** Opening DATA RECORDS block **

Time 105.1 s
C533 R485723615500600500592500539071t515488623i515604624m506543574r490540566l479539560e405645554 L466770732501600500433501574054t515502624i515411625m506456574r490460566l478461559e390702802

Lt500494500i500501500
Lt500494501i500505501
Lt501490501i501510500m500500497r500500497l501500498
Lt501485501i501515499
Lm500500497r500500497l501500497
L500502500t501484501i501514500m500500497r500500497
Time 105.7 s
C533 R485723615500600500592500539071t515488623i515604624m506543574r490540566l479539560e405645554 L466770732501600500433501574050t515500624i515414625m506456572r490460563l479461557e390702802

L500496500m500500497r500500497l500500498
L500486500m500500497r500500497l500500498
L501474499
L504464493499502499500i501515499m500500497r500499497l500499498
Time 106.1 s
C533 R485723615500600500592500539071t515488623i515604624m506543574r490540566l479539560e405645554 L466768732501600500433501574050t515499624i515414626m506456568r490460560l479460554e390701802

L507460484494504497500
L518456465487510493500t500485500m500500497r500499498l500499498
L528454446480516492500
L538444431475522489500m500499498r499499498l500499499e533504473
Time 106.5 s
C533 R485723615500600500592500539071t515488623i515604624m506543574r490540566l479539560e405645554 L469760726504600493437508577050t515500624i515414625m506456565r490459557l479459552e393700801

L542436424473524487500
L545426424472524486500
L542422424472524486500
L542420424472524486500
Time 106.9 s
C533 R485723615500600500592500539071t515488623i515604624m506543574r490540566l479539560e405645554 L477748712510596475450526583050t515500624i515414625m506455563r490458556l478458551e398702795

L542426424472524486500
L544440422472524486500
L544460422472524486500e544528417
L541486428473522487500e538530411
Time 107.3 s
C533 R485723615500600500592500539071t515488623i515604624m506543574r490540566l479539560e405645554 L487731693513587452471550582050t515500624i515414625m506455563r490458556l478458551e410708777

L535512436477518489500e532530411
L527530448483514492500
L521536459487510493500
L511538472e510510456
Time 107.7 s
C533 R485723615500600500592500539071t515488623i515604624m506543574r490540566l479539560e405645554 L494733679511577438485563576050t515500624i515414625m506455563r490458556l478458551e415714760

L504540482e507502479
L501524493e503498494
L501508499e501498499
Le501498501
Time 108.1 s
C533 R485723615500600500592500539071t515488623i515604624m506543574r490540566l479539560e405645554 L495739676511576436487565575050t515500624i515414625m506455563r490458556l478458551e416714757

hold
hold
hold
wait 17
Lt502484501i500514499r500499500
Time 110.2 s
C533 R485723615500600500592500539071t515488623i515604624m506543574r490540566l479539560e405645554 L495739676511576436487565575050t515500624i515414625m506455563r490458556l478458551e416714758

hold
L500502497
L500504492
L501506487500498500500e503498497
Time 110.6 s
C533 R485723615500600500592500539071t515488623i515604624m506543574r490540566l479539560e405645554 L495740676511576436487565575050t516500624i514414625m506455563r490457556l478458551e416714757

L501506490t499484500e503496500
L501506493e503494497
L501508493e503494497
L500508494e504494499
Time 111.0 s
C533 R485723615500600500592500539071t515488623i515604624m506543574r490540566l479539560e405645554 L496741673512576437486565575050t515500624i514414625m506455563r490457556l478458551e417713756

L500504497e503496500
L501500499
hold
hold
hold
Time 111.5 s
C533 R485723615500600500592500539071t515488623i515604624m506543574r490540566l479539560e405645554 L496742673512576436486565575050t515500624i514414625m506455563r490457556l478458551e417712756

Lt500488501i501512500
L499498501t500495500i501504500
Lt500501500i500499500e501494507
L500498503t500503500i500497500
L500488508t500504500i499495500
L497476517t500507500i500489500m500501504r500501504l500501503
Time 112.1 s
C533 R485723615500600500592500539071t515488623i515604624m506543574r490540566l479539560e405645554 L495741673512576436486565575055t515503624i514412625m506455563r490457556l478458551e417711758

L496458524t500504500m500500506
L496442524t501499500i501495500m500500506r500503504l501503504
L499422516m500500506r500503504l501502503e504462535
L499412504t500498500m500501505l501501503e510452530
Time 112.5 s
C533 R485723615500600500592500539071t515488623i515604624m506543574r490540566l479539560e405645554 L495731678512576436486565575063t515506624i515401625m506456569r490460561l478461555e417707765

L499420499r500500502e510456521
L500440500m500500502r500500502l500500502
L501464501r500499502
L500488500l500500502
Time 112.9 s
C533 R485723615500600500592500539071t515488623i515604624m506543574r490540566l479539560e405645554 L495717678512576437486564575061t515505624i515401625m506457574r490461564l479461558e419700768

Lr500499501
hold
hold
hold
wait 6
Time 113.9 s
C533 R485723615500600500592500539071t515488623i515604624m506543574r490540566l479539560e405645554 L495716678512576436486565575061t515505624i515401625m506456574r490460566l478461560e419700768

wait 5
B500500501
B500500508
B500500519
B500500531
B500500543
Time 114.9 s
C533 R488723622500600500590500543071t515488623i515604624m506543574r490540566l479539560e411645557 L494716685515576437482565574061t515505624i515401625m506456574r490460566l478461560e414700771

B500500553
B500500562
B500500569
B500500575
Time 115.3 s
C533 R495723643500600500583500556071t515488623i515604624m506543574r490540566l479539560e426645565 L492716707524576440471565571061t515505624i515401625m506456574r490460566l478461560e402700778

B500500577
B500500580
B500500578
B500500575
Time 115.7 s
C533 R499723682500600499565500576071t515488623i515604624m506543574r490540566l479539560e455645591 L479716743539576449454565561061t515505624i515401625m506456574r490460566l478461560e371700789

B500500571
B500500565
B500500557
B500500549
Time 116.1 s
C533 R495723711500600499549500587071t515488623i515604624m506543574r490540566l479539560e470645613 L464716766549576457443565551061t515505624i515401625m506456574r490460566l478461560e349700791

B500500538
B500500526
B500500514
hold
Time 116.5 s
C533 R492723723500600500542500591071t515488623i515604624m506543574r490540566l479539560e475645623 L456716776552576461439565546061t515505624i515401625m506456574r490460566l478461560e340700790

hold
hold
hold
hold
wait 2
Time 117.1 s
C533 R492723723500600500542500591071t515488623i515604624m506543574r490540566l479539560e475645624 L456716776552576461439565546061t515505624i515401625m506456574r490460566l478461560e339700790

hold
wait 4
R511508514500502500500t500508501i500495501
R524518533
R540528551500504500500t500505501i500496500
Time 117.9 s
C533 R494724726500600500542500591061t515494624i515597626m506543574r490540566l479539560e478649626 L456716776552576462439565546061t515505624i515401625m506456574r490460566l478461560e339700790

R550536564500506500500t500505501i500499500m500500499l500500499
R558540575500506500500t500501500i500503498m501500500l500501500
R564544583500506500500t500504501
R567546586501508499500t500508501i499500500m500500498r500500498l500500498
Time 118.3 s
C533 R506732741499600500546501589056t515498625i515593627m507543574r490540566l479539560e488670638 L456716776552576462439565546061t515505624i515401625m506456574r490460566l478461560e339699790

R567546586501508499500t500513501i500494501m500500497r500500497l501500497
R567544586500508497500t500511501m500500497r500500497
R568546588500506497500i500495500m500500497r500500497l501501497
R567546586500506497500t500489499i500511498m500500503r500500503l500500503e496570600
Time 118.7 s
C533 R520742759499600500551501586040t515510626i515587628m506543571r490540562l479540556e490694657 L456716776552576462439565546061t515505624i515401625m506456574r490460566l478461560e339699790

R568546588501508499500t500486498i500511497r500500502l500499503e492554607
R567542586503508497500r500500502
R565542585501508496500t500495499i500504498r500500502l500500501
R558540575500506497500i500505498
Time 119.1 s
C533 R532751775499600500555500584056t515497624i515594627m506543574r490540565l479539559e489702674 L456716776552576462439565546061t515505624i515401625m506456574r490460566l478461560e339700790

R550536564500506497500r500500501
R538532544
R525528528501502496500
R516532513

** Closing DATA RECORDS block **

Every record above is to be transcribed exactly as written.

Time 105.1 s
C533 R485723615500600500592500539071t515488623i515604624m506543574r490540566l479539560e405645554 L466770732501600500433501574054t515502624i515411625m506456574r490460566l478461559e390702802

Lt500494500i500501500
Lt500494501i500505501
Lt501490501i501510500m500500497r500500497l501500498
Lt501485501i501515499
Lm500500497r500500497l501500497
L500502500t501484501i501514500m500500497r500500497
Time 105.7 s
C533 R485723615500600500592500539071t515488623i515604624m506543574r490540566l479539560e405645554 L466770732501600500433501574050t515500624i515414625m506456572r490460563l479461557e390702802

L500496500m500500497r500500497l500500498
L500486500m500500497r500500497l500500498
L501474499
L504464493499502499500i501515499m500500497r500499497l500499498
Time 106.1 s
C533 R485723615500600500592500539071t515488623i515604624m506543574r490540566l479539560e405645554 L466768732501600500433501574050t515499624i515414626m506456568r490460560l479460554e390701802

L507460484494504497500
L518456465487510493500t500485500m500500497r500499498l500499498
L528454446480516492500
L538444431475522489500m500499498r499499498l500499499e533504473
Time 106.5 s
C533 R485723615500600500592500539071t515488623i515604624m506543574r490540566l479539560e405645554 L469760726504600493437508577050t515500624i515414625m506456565r490459557l479459552e393700801

L542436424473524487500
L545426424472524486500
L542422424472524486500
L542420424472524486500
Time 106.9 s
C533 R485723615500600500592500539071t515488623i515604624m506543574r490540566l479539560e405645554 L477748712510596475450526583050t515500624i515414625m506455563r490458556l478458551e398702795

L542426424472524486500
L544440422472524486500
L544460422472524486500e544528417
L541486428473522487500e538530411
Time 107.3 s
C533 R485723615500600500592500539071t515488623i515604624m506543574r490540566l479539560e405645554 L487731693513587452471550582050t515500624i515414625m506455563r490458556l478458551e410708777

L535512436477518489500e532530411
L527530448483514492500
L521536459487510493500
L511538472e510510456
Time 107.7 s
C533 R485723615500600500592500539071t515488623i515604624m506543574r490540566l479539560e405645554 L494733679511577438485563576050t515500624i515414625m506455563r490458556l478458551e415714760

L504540482e507502479
L501524493e503498494
L501508499e501498499
Le501498501
Time 108.1 s
C533 R485723615500600500592500539071t515488623i515604624m506543574r490540566l479539560e405645554 L495739676511576436487565575050t515500624i515414625m506455563r490458556l478458551e416714757

hold
hold
hold
wait 17
Lt502484501i500514499r500499500
Time 110.2 s
C533 R485723615500600500592500539071t515488623i515604624m506543574r490540566l479539560e405645554 L495739676511576436487565575050t515500624i515414625m506455563r490458556l478458551e416714758

hold
L500502497
L500504492
L501506487500498500500e503498497
Time 110.6 s
C533 R485723615500600500592500539071t515488623i515604624m506543574r490540566l479539560e405645554 L495740676511576436487565575050t516500624i514414625m506455563r490457556l478458551e416714757

L501506490t499484500e503496500
L501506493e503494497
L501508493e503494497
L500508494e504494499
Time 111.0 s
C533 R485723615500600500592500539071t515488623i515604624m506543574r490540566l479539560e405645554 L496741673512576437486565575050t515500624i514414625m506455563r490457556l478458551e417713756

L500504497e503496500
L501500499
hold
hold
hold
Time 111.5 s
C533 R485723615500600500592500539071t515488623i515604624m506543574r490540566l479539560e405645554 L496742673512576436486565575050t515500624i514414625m506455563r490457556l478458551e417712756

Lt500488501i501512500
L499498501t500495500i501504500
Lt500501500i500499500e501494507
L500498503t500503500i500497500
L500488508t500504500i499495500
L497476517t500507500i500489500m500501504r500501504l500501503
Time 112.1 s
C533 R485723615500600500592500539071t515488623i515604624m506543574r490540566l479539560e405645554 L495741673512576436486565575055t515503624i514412625m506455563r490457556l478458551e417711758

L496458524t500504500m500500506
L496442524t501499500i501495500m500500506r500503504l501503504
L499422516m500500506r500503504l501502503e504462535
L499412504t500498500m500501505l501501503e510452530
Time 112.5 s
C533 R485723615500600500592500539071t515488623i515604624m506543574r490540566l479539560e405645554 L495731678512576436486565575063t515506624i515401625m506456569r490460561l478461555e417707765

L499420499r500500502e510456521
L500440500m500500502r500500502l500500502
L501464501r500499502
L500488500l500500502
Time 112.9 s
C533 R485723615500600500592500539071t515488623i515604624m506543574r490540566l479539560e405645554 L495717678512576437486564575061t515505624i515401625m506457574r490461564l479461558e419700768

Lr500499501
hold
hold
hold
wait 6
Time 113.9 s
C533 R485723615500600500592500539071t515488623i515604624m506543574r490540566l479539560e405645554 L495716678512576436486565575061t515505624i515401625m506456574r490460566l478461560e419700768

wait 5
B500500501
B500500508
B500500519
B500500531
B500500543
Time 114.9 s
C533 R488723622500600500590500543071t515488623i515604624m506543574r490540566l479539560e411645557 L494716685515576437482565574061t515505624i515401625m506456574r490460566l478461560e414700771

B500500553
B500500562
B500500569
B500500575
Time 115.3 s
C533 R495723643500600500583500556071t515488623i515604624m506543574r490540566l479539560e426645565 L492716707524576440471565571061t515505624i515401625m506456574r490460566l478461560e402700778

B500500577
B500500580
B500500578
B500500575
Time 115.7 s
C533 R499723682500600499565500576071t515488623i515604624m506543574r490540566l479539560e455645591 L479716743539576449454565561061t515505624i515401625m506456574r490460566l478461560e371700789

B500500571
B500500565
B500500557
B500500549
Time 116.1 s
C533 R495723711500600499549500587071t515488623i515604624m506543574r490540566l479539560e470645613 L464716766549576457443565551061t515505624i515401625m506456574r490460566l478461560e349700791

B500500538
B500500526
B500500514
hold
Time 116.5 s
C533 R492723723500600500542500591071t515488623i515604624m506543574r490540566l479539560e475645623 L456716776552576461439565546061t515505624i515401625m506456574r490460566l478461560e340700790

hold
hold
hold
hold
wait 2
Time 117.1 s
C533 R492723723500600500542500591071t515488623i515604624m506543574r490540566l479539560e475645624 L456716776552576461439565546061t515505624i515401625m506456574r490460566l478461560e339700790

hold
wait 4
R511508514500502500500t500508501i500495501
R524518533
R540528551500504500500t500505501i500496500
Time 117.9 s
C533 R494724726500600500542500591061t515494624i515597626m506543574r490540566l479539560e478649626 L456716776552576462439565546061t515505624i515401625m506456574r490460566l478461560e339700790

R550536564500506500500t500505501i500499500m500500499l500500499
R558540575500506500500t500501500i500503498m501500500l500501500
R564544583500506500500t500504501
R567546586501508499500t500508501i499500500m500500498r500500498l500500498
Time 118.3 s
C533 R506732741499600500546501589056t515498625i515593627m507543574r490540566l479539560e488670638 L456716776552576462439565546061t515505624i515401625m506456574r490460566l478461560e339699790

R567546586501508499500t500513501i500494501m500500497r500500497l501500497
R567544586500508497500t500511501m500500497r500500497
R568546588500506497500i500495500m500500497r500500497l501501497
R567546586500506497500t500489499i500511498m500500503r500500503l500500503e496570600
Time 118.7 s
C533 R520742759499600500551501586040t515510626i515587628m506543571r490540562l479540556e490694657 L456716776552576462439565546061t515505624i515401625m506456574r490460566l478461560e339699790

R568546588501508499500t500486498i500511497r500500502l500499503e492554607
R567542586503508497500r500500502
R565542585501508496500t500495499i500504498r500500502l500500501
R558540575500506497500i500505498
Time 119.1 s
C533 R532751775499600500555500584056t515497624i515594627m506543574r490540565l479539559e489702674 L456716776552576462439565546061t515505624i515401625m506456574r490460566l478461560e339700790

R550536564500506497500r500500501
R538532544
R525528528501502496500
R516532513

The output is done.